A practical note: if the tree becomes "unbalanced" because the words don't arrive in random order, the running time of the program can grow too fast. As a worst case, if the words are already in order, this program does an expensive simulation of linear search. There are generalizations of the binary tree, notably 2-3 trees and AVL trees, which do not suffer from this worst-case behavior, but we will not describe them here.

Before we leave this example, it is also worth a brief digression on a problem related to storage allocators. Clearly it's desirable that there be only one storage allocator in a program, even though it allocates different kinds of objects. But if one allocator is to process requests for, say, pointers to char's and pointers to struct tnode's, two questions arise. First, how does it meet the requirement of most real machines that objects of certain types must satisfy alignment restrictions (for example, integers often must be located on even addresses)? Second, what declarations can cope with the fact that alloc necessarily returns different kinds of pointers?

Alignment requirements can generally be satisfied easily, at the cost of some wasted space, merely by ensuring that the allocator always returns a pointer that meets all alignment restrictions. For example, on the PDP-11 it is sufficient that alloc always return an even pointer, since any type of object may be stored at an even address. The only cost is a wasted character on odd-length requests. Similar actions are taken on other machines. Thus the implementation of alloc may not be portable, but the usage is. The alloc of Chapter 5 does not guarantee any particular alignment; in Chapter 8 we will show how to do the job right.

Chuckism

By now, you know then the authors mention the PDP-11 they are sharing aspects of the challenge of making C work on previous generation computers with short memory words and small amounts of memory at the same time as making it work on the incoming generation of computers with larger words and more memory.

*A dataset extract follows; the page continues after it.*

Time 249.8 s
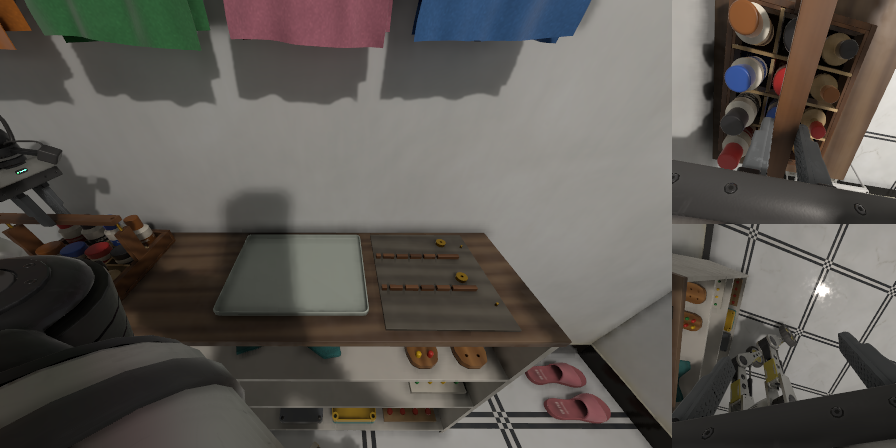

The research, thought, and care that went into making sure that C code was portable across multiple generations of computer hardware is on display in the previous paragraph.

The question of the type declaration for alloc is a vexing one for any language that takes its type-checking seriously. In C, the best procedure is to declare that alloc returns a pointer to char, then explicitly coerce the pointer into the desired type with a cast. That is, if p is declared as

char *p;

then

(struct tnode *) p

converts it into a tnode pointer in an expression. Thus talloc is written as

struct tnode *talloc()
{
char *alloc();

return((struct tnode *) alloc(sizeof(struct tnode)));
}

This is more than is needed for current compilers, but represents the safest course for the future.

Chuckism

The concerns the authors mention in this section are also nicely resolved in modern C compilers. In the ANSI standard version of C, they introduced the notion of the void type. The void type indicates the "lack of" a type - much like NULL is used to indicate "not a valid pointer". In 1978 because the char type was generally the most native type on any system, it was used when a generic pointer needed to be returned from a memory allocation function. In modern C we use pointers to void and then cast the returned pointer to be a pointer to whatever struct or other data we just allocated.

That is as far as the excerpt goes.